Using patient data for patients’ benefitBMJ 2017; 358 doi: https://doi.org/10.1136/bmj.j4413 (Published 29 September 2017) Cite this as: BMJ 2017;358:j4413
- Amitava Banerjee, senior clinical lecturer1,
- David Mathew, patient and public panel member2,
- Katherine Rouane, patient3
- 1University College London, London, UK
- 2University of Bedfordshire, Luton, UK
- 3London, UK
- Correspondence to: A Banerjee
The #datasaveslives campaign underlines the importance of health informatics research to public health.1There are many examples of “data driven” healthcare across the UK and elsewhere, such as increased use of machine learning in early diagnosis of tumours and automated risk prediction tools for cardiovascular disease built into electronic health records (EHR). Innovations are often labelled as “personalised” and “patient centred,”234 but since all health data are personal and about patients, what does the terminology actually mean, and do these innovations benefit patients?

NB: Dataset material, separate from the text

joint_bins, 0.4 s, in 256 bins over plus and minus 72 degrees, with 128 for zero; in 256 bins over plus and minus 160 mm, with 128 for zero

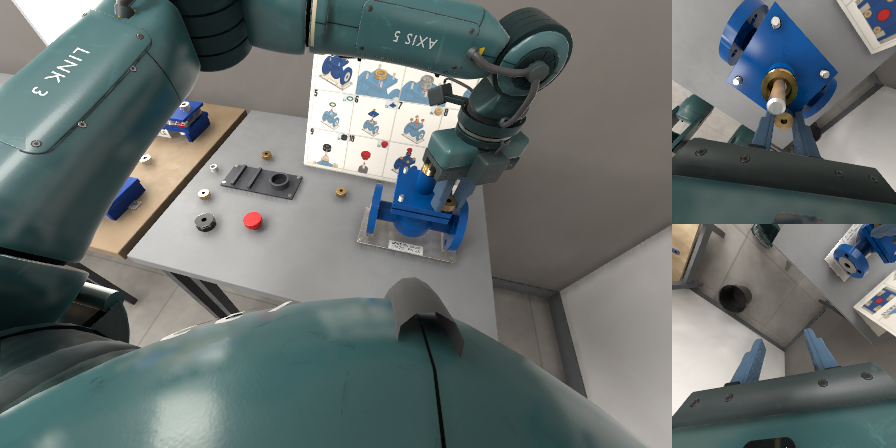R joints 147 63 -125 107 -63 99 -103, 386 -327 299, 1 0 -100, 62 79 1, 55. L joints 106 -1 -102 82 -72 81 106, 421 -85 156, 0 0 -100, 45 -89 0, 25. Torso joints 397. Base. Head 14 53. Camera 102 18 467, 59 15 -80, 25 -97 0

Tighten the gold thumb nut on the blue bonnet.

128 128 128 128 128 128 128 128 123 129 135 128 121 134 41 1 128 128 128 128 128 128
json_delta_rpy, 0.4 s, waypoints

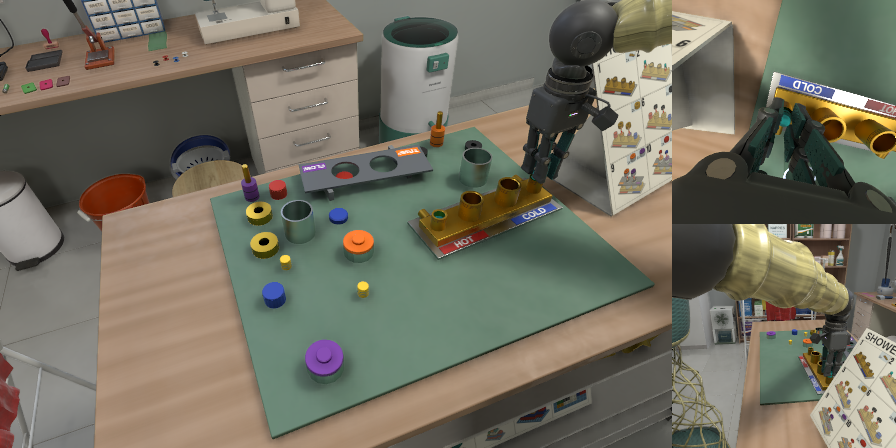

Routine healthcare data worldwide are designed for delivering care. Information from patients or health professionals may be recorded in written, spoken, or electronic formats, depending on the setting. Electronic health data come from a diverse range of sources, including health management information systems, disease surveillance, registries, hospital coding systems, pharmacies, laboratories, questionnaires, government coding systems, insurance claims databases, social media platforms, and other third parties such as mobile phone companies.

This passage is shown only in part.